My wife rarely travels away from home without the children and now I understand why. She recently flew to California for a week to visit her sisters and here’s a transcript of the first 16 hours under my watch:

5:30 pm: I let Poppy and London decide where to pick up dinner and they choose a restaurant that Lala avoids like the Hantavirus. The kids go wild and choose heaping piles of food laden with sugary neon sauce and what my friend Tom would call “greaze.” As an afterthought, they add an appetizer that looks as if it came out of the tail end of a yak on its deathbed.

5:45 pm: I suggest that we eat in front of the television because we are, indeed, Americans. Poppy wants to watch young movie stars ladled into gold dresses on Entertainment Tonight. London wants to view a Pokemon episode that aired sometime around the time of Sonny Bono’s death. I choose Wheel of Fortune, telling Poppy (my conscience in tween form) that it will help London gain the ability to read. What we learn is that if it’s a prize puzzle, cash out early.

6 pm: Surprise! London’s belly aches.

2:30 am: London crawls into bed with me, missing his mom. Unlike Lala, I don’t find a 6-year-old boy kicking me in the ribs to be a sedative.

3:30 am: I’m still awake, wondering how Pat Sajak went from a gay-looking mannequin in the 1980s to the bored, bitter game show host we all know and tolerate today.

6 am: I rise to write my first of many college recommendations.

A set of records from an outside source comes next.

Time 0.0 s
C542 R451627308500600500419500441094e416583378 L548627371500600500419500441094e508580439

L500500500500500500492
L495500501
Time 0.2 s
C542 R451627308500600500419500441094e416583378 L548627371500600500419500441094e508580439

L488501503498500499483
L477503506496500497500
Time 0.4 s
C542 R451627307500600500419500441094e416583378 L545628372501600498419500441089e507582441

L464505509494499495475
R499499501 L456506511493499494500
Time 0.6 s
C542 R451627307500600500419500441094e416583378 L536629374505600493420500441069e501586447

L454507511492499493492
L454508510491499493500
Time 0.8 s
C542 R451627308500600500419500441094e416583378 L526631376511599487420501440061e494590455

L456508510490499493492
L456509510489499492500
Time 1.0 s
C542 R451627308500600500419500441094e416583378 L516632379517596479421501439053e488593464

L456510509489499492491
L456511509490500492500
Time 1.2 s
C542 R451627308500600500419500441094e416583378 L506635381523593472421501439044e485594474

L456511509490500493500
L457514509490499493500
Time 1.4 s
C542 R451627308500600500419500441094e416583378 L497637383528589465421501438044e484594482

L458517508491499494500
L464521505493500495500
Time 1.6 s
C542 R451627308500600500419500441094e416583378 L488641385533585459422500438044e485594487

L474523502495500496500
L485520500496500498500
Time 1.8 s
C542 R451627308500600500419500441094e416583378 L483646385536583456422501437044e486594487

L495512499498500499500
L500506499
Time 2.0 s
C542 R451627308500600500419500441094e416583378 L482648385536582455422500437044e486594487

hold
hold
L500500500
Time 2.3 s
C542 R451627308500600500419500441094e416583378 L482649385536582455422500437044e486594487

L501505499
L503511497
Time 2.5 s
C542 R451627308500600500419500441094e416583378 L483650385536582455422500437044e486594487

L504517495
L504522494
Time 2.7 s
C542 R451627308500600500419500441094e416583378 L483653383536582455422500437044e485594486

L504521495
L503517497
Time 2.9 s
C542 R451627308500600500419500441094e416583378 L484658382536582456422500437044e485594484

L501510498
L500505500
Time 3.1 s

London gets up too—an hour early—startled awake by not having anyone to kick. He asks me to put on the “Charlie Brown Easter show.” I tell him there’s no such thing. “Easter?” he asks, his lip quivering. “No,” I say, “Easter of the Charlie Brown variety.” Yawning and blinking repeatedly, we settle for that over-pimped squash, The Great Pumpkin.

7 am: I offer to make the kids scrambled eggs. They laugh hysterically.

7:20 am: I slip Poppy’s shoes onto London’s feet as I’m getting him dressed. He frowns at me almost paternally.

7:25 am: I try to insert London’s TMNT lunchbox into his backpack. “I don’t do that,” he says sternly, and waves me off as if I wanted to store a stolen lobster in his kosher fridge.

7:40 am: “Got your sweater on London? Great!” I exclaim, ready to go. “He needs a jacket too, Dad. Hello?” Poppy volleys into my court. Poppy 1, Dad 0.

7:41 am: I go the wrong way (read: not Mom’s way)!

7:42 am: Unlike Lala, who plays the radio quietly, I fumble with the CDs while driving, trying to find the right theme music. I choose “Love in the Harbor” by A Band of Bees and adore Poppy’s lyric, “Is there any love in the hearth rug?” instead of “…in the harbor.” I sing loudly and well beyond my sad and damaged vocal range.

7:45 am: I jot notes while I drive, reminding myself to go to the bank, write another recommendation and call a babysitter in anticipation of the tavern therapy I’ll sorely need later in the week. In the rearview mirror, I see the kids are silently reminding themselves to tell their mother about their dad’s unsafe driving habits.

7:50 am: The kids leap out of the minivan and kiss the pavement. I wave goodbye and take my place in the serpentine line of cars slowly moving from their school to mine. Only seven days to go.